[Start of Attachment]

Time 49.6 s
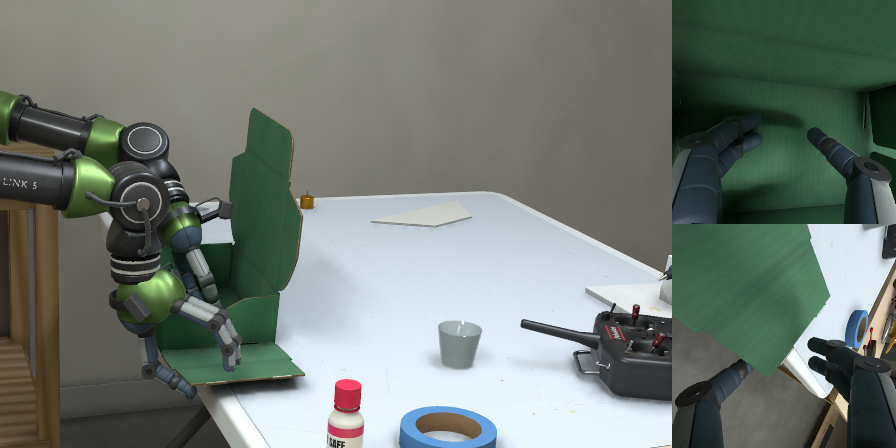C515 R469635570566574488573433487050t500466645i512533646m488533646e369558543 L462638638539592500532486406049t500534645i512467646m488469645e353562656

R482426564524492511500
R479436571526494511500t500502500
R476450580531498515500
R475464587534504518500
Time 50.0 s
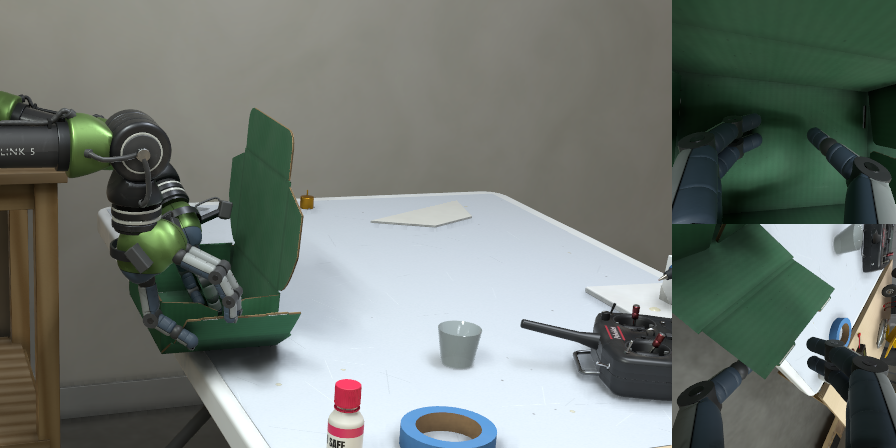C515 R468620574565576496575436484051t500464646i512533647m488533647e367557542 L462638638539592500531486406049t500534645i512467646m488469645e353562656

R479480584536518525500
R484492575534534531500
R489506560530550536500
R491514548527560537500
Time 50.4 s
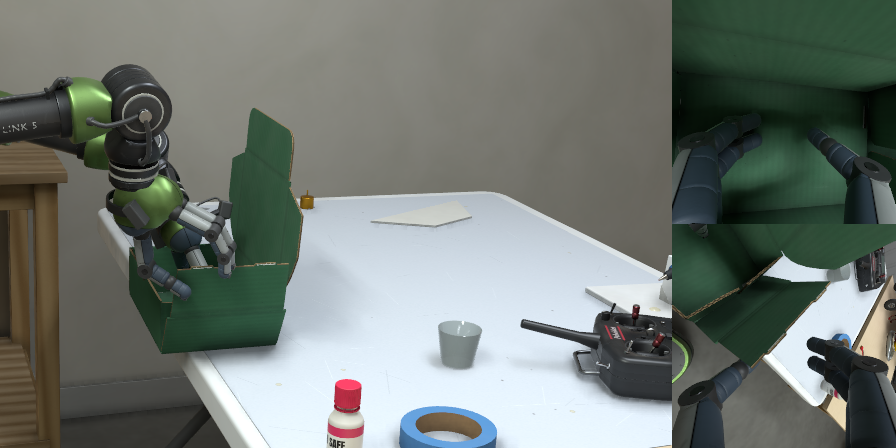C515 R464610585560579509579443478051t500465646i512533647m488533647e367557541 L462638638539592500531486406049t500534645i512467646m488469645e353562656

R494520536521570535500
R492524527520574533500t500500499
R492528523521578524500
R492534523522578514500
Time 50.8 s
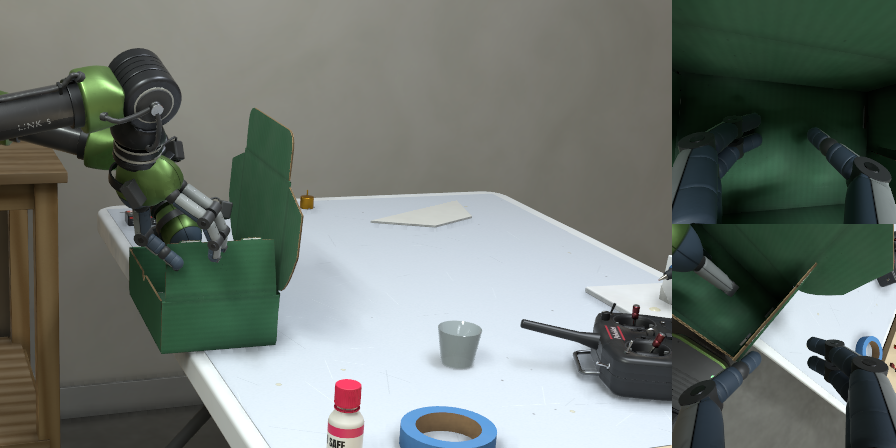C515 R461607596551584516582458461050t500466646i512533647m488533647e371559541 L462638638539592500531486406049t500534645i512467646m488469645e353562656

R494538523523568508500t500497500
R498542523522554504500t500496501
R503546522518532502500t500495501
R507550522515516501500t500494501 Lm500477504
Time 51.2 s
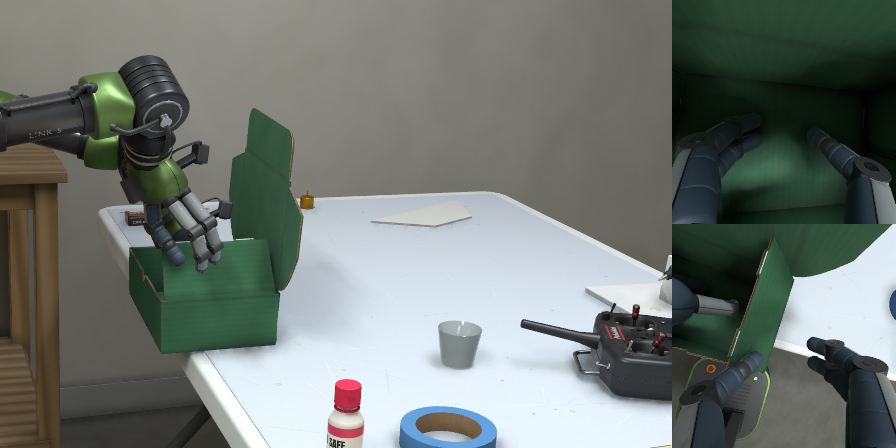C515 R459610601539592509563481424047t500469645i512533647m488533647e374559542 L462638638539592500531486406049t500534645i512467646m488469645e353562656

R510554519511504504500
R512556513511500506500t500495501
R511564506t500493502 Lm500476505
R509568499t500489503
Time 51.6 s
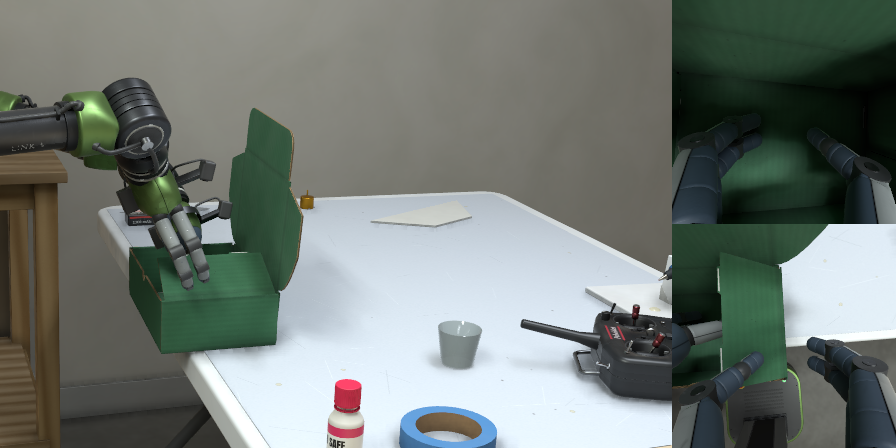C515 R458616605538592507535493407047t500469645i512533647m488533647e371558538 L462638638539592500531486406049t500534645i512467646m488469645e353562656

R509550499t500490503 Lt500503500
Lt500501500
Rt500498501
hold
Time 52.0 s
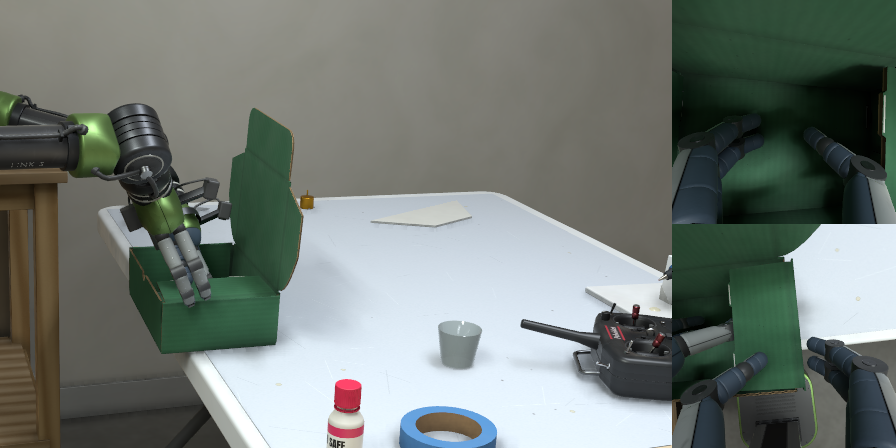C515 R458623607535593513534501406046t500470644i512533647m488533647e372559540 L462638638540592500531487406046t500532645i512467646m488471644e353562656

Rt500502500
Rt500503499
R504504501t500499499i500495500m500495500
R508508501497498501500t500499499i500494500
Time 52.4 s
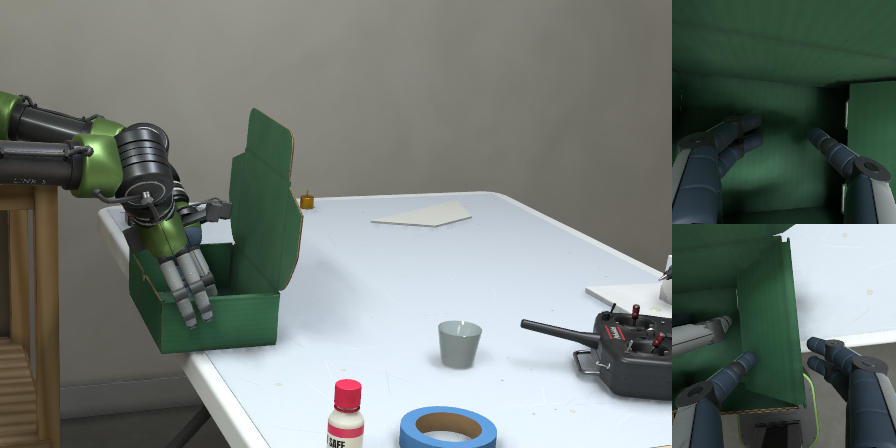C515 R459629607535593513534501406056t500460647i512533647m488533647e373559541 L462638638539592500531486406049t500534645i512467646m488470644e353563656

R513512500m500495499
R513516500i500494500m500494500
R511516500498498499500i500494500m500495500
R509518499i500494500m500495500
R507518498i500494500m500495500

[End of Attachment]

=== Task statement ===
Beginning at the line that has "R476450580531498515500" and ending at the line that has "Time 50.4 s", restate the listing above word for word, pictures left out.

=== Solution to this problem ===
R476450580531498515500
R475464587534504518500
Time 50.0 s
C515 R468620574565576496575436484051t500464646i512533647m488533647e367557542 L462638638539592500531486406049t500534645i512467646m488469645e353562656

R479480584536518525500
R484492575534534531500
R489506560530550536500
R491514548527560537500
Time 50.4 s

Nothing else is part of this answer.